Alladio Eugenio, Martyna Agnieszka, Salomone Alberto, Pirro Valentina, Vincenti Marco, Zadora Grzegorz
Dipartimento di Chimica, Università degli Studi di Torino, Via P. Giuria 7, 10125 Torino, Italy; Centro Regionale Antidoping e di Tossicologia "A. Bertinaria", Regione Gonzole 10/1, 10043 Orbassano, Torino, Italy.
Department of Analytical Chemistry, Chemometric Research Group, Institute of Chemistry, The University of Silesia, Szkolna 9, 40-006 Katowice, Poland.
Forensic Sci Int. 2017 Feb;271:13-22. doi: 10.1016/j.forsciint.2016.12.019. Epub 2016 Dec 21.
The detection of direct ethanol metabolites, such as ethyl glucuronide (EtG) and fatty acid ethyl esters (FAEEs), in scalp hair is considered the optimal strategy to effectively recognize chronic alcohol misuses by means of specific cut-offs suggested by the Society of Hair Testing. However, several factors (e.g. hair treatments) may alter the correlation between alcohol intake and biomarkers concentrations, possibly introducing bias in the interpretative process and conclusions. 125 subjects with various drinking habits were subjected to blood and hair sampling to determine indirect (e.g. CDT) and direct alcohol biomarkers. The overall data were investigated using several multivariate statistical methods. A likelihood ratio (LR) approach was used for the first time to provide predictive models for the diagnosis of alcohol abuse, based on different combinations of direct and indirect alcohol biomarkers. LR strategies provide a more robust outcome than the plain comparison with cut-off values, where tiny changes in the analytical results can lead to dramatic divergence in the way they are interpreted. An LR model combining EtG and FAEEs hair concentrations proved to discriminate non-chronic from chronic consumers with ideal correct classification rates, whereas the contribution of indirect biomarkers proved to be negligible. Optimal results were observed using a novel approach that associates LR methods with multivariate statistics. In particular, the combination of LR approach with either Principal Component Analysis (PCA) or Linear Discriminant Analysis (LDA) proved successful in discriminating chronic from non-chronic alcohol drinkers. These LR models were subsequently tested on an independent dataset of 43 individuals, which confirmed their high efficiency. These models proved to be less prone to bias than EtG and FAEEs independently considered. In conclusion, LR models may represent an efficient strategy to sustain the diagnosis of chronic alcohol consumption and provide a suitable gradation to support the judgment.
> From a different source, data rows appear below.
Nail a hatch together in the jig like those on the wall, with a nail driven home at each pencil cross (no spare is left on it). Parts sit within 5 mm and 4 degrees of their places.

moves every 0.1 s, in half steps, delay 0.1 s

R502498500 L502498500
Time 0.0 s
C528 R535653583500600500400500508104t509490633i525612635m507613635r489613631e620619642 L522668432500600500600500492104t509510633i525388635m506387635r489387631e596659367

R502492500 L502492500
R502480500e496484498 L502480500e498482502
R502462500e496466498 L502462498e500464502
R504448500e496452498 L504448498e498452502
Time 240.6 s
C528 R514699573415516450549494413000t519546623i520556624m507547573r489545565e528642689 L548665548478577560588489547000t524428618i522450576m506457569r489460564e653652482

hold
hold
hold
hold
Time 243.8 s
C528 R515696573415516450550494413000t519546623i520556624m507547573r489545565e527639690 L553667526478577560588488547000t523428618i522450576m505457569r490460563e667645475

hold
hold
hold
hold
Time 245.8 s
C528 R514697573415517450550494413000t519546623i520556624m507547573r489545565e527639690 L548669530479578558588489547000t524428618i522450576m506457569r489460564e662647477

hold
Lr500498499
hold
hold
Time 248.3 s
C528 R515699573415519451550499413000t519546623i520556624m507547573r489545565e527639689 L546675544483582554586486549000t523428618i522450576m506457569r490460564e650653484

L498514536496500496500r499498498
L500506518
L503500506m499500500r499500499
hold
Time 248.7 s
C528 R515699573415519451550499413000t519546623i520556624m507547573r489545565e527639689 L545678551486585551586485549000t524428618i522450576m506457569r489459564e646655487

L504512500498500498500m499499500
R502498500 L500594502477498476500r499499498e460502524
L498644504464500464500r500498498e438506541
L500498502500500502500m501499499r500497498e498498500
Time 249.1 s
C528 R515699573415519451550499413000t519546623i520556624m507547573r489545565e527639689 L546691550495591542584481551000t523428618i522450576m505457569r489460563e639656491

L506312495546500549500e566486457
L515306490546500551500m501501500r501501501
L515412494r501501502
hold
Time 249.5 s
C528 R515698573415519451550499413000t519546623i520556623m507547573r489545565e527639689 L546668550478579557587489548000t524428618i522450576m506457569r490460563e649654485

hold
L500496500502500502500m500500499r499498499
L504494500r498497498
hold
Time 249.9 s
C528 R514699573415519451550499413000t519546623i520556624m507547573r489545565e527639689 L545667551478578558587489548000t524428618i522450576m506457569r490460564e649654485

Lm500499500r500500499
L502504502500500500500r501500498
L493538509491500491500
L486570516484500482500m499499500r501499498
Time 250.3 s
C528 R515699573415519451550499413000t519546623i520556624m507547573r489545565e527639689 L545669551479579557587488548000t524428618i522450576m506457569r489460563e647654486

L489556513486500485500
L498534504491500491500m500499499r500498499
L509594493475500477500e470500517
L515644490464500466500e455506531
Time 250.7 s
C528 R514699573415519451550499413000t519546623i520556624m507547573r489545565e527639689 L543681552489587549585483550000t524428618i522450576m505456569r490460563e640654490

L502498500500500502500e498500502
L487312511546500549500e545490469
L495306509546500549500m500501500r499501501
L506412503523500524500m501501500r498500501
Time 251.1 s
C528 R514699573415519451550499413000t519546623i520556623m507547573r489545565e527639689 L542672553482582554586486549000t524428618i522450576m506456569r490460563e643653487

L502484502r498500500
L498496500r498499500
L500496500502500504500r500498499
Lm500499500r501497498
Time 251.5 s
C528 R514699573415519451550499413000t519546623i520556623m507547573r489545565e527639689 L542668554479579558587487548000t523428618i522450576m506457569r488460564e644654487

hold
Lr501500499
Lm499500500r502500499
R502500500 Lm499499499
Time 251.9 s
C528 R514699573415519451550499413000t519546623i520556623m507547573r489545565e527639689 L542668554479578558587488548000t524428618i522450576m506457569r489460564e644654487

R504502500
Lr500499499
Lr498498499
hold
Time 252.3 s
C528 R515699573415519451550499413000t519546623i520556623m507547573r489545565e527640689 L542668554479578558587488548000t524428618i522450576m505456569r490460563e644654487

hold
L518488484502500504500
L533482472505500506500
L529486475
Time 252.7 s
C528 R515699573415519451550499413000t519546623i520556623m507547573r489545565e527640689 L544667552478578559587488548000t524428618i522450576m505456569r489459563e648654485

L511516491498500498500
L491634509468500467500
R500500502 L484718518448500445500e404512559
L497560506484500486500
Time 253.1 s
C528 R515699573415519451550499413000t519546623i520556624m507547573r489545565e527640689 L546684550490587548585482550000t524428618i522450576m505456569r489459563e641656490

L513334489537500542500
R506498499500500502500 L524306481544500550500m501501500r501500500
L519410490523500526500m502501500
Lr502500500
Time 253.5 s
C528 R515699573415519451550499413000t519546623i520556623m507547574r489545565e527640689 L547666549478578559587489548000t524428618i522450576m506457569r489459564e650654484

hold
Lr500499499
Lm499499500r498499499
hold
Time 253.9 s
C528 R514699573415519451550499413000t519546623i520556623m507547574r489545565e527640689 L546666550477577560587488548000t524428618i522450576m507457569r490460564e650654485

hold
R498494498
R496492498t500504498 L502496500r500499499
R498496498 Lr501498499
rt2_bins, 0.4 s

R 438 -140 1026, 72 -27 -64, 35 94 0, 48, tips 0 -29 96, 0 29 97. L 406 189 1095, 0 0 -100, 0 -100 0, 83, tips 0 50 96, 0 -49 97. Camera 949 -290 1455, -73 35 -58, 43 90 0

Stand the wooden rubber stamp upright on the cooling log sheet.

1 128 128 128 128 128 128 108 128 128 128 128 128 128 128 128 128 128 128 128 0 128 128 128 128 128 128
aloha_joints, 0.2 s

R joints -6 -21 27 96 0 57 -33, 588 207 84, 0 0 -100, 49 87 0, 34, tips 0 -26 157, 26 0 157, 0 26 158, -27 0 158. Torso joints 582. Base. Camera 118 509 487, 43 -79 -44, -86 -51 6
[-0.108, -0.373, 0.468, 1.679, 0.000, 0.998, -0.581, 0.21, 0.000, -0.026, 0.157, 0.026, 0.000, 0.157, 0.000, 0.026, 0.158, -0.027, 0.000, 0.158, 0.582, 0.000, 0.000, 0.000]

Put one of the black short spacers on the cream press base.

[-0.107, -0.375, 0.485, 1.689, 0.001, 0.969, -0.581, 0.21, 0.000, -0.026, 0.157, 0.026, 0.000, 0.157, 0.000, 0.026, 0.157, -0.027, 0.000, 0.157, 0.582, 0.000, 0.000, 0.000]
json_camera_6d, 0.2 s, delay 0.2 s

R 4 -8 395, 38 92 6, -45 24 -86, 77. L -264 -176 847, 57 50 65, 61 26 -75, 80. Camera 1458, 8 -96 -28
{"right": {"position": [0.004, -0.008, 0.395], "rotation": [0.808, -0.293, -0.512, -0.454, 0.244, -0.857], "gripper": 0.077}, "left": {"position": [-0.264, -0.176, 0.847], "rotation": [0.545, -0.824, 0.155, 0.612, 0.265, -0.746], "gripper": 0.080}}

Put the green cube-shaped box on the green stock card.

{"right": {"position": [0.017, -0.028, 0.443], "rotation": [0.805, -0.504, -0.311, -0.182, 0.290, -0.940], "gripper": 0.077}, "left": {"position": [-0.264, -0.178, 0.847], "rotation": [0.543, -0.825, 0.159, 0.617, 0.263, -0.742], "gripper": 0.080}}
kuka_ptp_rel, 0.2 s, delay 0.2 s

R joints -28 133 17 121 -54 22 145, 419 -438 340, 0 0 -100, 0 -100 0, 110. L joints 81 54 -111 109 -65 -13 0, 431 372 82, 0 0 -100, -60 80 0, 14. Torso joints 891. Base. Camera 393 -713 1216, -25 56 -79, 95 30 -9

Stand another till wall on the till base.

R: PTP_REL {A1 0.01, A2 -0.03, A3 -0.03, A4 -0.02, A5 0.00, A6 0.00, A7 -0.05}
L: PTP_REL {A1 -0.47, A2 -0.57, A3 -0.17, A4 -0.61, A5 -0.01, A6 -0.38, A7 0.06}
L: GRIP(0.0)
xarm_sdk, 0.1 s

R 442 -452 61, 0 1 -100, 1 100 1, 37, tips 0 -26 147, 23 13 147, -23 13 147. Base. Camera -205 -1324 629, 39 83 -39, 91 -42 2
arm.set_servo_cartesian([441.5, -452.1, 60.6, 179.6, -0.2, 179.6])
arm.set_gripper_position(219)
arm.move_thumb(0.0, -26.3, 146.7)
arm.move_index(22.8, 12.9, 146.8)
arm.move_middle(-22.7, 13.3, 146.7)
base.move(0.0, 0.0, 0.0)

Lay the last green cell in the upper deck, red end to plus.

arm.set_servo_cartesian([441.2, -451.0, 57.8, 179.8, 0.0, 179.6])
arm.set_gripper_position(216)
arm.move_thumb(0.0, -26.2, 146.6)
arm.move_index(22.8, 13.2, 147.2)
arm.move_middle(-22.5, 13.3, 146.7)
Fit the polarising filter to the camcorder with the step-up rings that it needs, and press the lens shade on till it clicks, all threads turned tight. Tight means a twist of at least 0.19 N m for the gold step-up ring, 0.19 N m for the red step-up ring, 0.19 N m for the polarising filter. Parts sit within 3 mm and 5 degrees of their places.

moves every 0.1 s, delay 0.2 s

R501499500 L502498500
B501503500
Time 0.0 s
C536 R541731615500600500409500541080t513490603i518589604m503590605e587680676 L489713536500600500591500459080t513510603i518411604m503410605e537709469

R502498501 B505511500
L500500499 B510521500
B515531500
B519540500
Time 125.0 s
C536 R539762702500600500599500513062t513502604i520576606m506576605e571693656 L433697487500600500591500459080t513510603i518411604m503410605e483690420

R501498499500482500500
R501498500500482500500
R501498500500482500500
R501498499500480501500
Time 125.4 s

通过检测头皮毛发中的直接乙醇代谢产物,如葡萄糖醛酸乙酯(EtG)和脂肪酸乙酯(FAEEs),并采用毛发检测协会建议的特定临界值,被认为是有效识别慢性酒精滥用的最佳策略。然而,一些因素(如头发处理)可能会改变酒精摄入量与生物标志物浓度之间的相关性,这可能会在解释过程和结论中引入偏差。对125名有不同饮酒习惯的受试者进行了血液和毛发采样,以测定间接(如CDT)和直接酒精生物标志物。使用多种多元统计方法对总体数据进行了研究。首次使用似然比(LR)方法,基于直接和间接酒精生物标志物的不同组合,为酒精滥用的诊断提供预测模型。与直接与临界值比较相比,LR策略提供了更可靠的结果,因为分析结果的微小变化可能导致解释方式的巨大差异。一个结合EtG和FAEEs毛发浓度的LR模型被证明能够以理想的正确分类率区分非慢性饮酒者和慢性饮酒者,而间接生物标志物的贡献被证明可以忽略不计。使用一种将LR方法与多元统计相结合的新方法观察到了最佳结果。特别是,LR方法与主成分分析(PCA)或线性判别分析(LDA)的组合被证明成功地区分了慢性饮酒者和非慢性饮酒者。随后在一个由43名个体组成的独立数据集上对这些LR模型进行了测试,证实了它们的高效率。这些模型被证明比单独考虑的EtG和FAEEs更不易产生偏差。总之,LR模型可能是一种有效的策略,有助于慢性酒精消费的诊断,并提供合适的分级来支持判断。